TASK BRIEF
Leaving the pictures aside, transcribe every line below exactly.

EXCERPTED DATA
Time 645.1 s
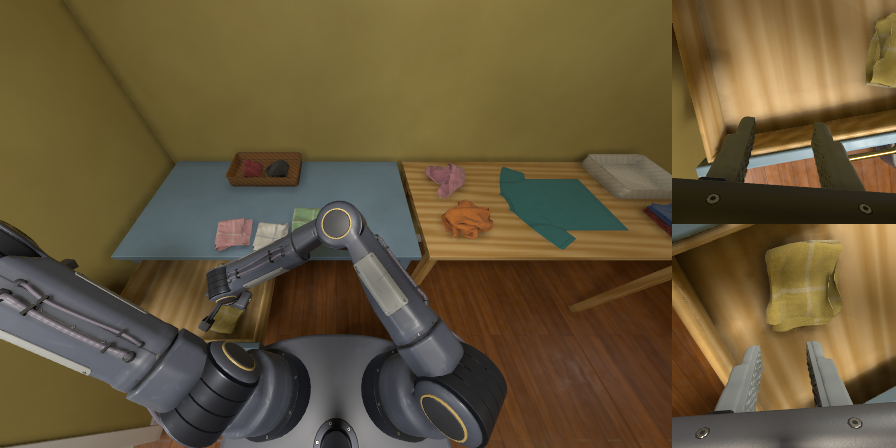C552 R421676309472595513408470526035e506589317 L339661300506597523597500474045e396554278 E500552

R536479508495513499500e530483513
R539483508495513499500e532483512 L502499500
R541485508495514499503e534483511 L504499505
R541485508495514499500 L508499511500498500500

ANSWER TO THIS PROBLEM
Time 645.1 s
C552 R421676309472595513408470526035e506589317 L339661300506597523597500474045e396554278 E500552

R536479508495513499500e530483513
R539483508495513499500e532483512 L502499500
R541485508495514499503e534483511 L504499505
R541485508495514499500 L508499511500498500500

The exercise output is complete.